Hi, Enthusiastic people I have my data successfully local realigned, BQSR, and then UG processing. But I find that, in VCF file, the DP value is very large, several hundred, which actually each of my data only is 10x-20x average. The data consist of 50 bams. Is the dp value calculated from 50*(10-20)?

And the UG walker tells me I need about 5 days to complete the process. 150GB size of 50 bams totally, is the time almost right?

Some warnings come out that : WARN 16:49:00,627 ExactAFCalculationModel - this tool is currently set to genotype at most 3 alternate alleles in a given context, but the context at chr1:38228257 has 16 alternate alleles so only the top alleles will be used; see the --max_alternate_alleles argument. Is this matter?
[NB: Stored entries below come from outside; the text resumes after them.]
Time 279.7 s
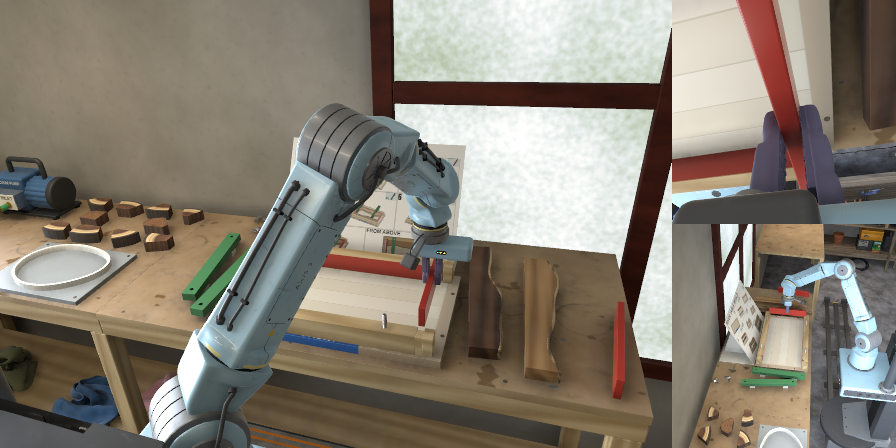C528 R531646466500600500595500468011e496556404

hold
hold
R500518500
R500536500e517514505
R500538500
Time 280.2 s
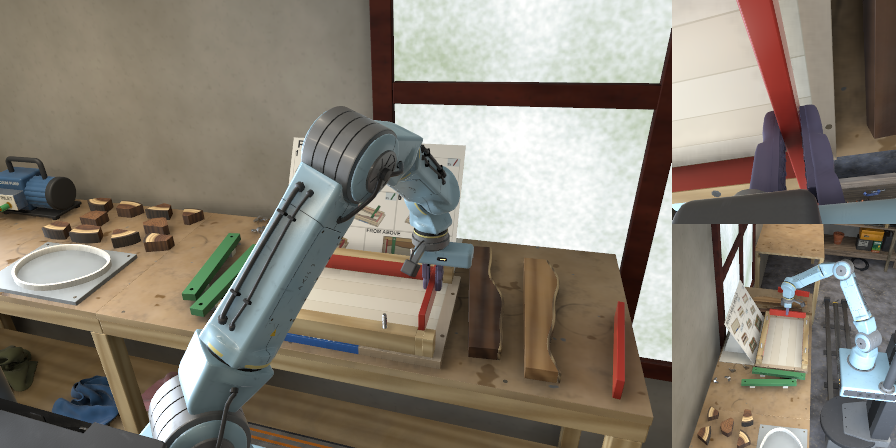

The command I use for UG: java -jar -Djava.io.tmpdir=/data1/tmp /path/GenomeAnalysisTK-1.6-7-g2be5704/GenomeAnalysisTK.jar -R /path/ucsc.hg19.fasta -I /path/bam.list -T UnifiedGenotyper -D /data1/gatk/dbsnp_135.hg19.vcf -o SRR_50bam.raw.vcf -glm BOTH

a sample SNP in result: chrM 152 rs117135796 T C 3176.34 . AC=27;AF=0.307;AN=88;BaseQRankSum=-3.503;DB;DP=530;Dels=0.01;FS=3.082;HRun=1;HaplotypeScore=5.2820;InbreedingCoeff=0.6907;MQ=35.09;MQ0=13;MQRankSum=-8.934;QD=16.90;ReadPosRankSum=1.860;SB=-1671.05 GT:AD:DP:GQ:PL 1/1:0,14:14:42.04:395,42,0 ./. 0/0:5,0:6:12.02:0,12,121 0/0:9,0:9:18.02:0,18,176 0/0:14,0:14:42.06:0,42,428 1/1:0,7:7:21.03:202,21,0 0/0:8,0:9:21.04:0,21,209 0/1:1,3:4:22.54:44,0,23 0/0:6,0:6:18.04:0,18,182 0/0:14,1:15:23.98:0,24,209 0/0:14,1:15:23.98:0,24,209 0/0:13,0:13:36.06:0,36,358 1/1:0,20:20:48.06:454,48,0 0/0:8,0:8:12.03:0,12,132 0/0:21,0:21:57.11:0,57,582 1/1:0,10:10:24.02:223,24,0 1/1:0,20:20:57.06:542,57,0 0/0:26,2:30:56.99:0,57,523 0/0:15,1:17:33.06:0,33,337 0/0:19,0:19:45.11:0,45,479 0/0:8,0:8:24.06:0,24,253 0/0:7,0:7:21.01:0,21,194 0/0:21,0:21:51.07:0,51,490 1/1:0,13:13:32.96:284,33,0 1/1:0,9:9:17.99:153,18,0 0/0:19,0:19:51.07:0,51,505 0/1:4,13:17:75.62:181,0,76 0/0:20,0:20:48.05:0,48,457 0/0:12,0:12:18.01:0,18,166 1/1:0,13:15:26.99:240,27,0 0/0:12,0:12:30.01:0,30,280 1/1:0,14:14:39.05:384,39,0 1/1:0,20:20:9.01:85,9,0 0/0:3,0:3:9.02:0,9,94 0/0:16,0:16:45.06:0,45,441 0/0:26,0:26:69.06:0,69,663 0/1:6,7:13:99:134,0,118 1/1:0,3:3:3.01:31,3,0 0/0:3,0:4:3:0,3,29

I have search this forum for my question, but still confused, Sorry for my unprofessional question and appreciate for your help. Thanks

gatk • 2.7k views

ADD COMMENT • link updated 11.7 years ago by Biostar 20 • written 13.1 years ago by Chris ▴ 40

score 1 · Answer 1 · 2012-05-29

the fields on the INFO column of a vcf file are meant to be descriptive for the entire set analyzed, so if you are calling multiple samples the DP on the INFO column (defined as "Approximate read depth") would be the read depth of that site on all samples. if you look carefully on the samples' columns, the ones that use the GT:AD:DP:GQ:PL format, you will have there the DP value for each sample.

regarding time performance, it takes on our cluster ~2h to process ~100 bams of ~1G each, so your 50 bams of ~150G each would take ~6 days. considering that GATK constantly updates the time needed, I guess seeing a 5 days notice on yours when starting would be expected. have in mind though that UnifiedGenotyper can be used in parallel mode through the -nt option, which drastically reduces your timings. on the wiki there is a page about GATK parallelism, where it is stated that using 8 threads if possible would be the best scale. we simply use 2 and we get almost exactly half the original times.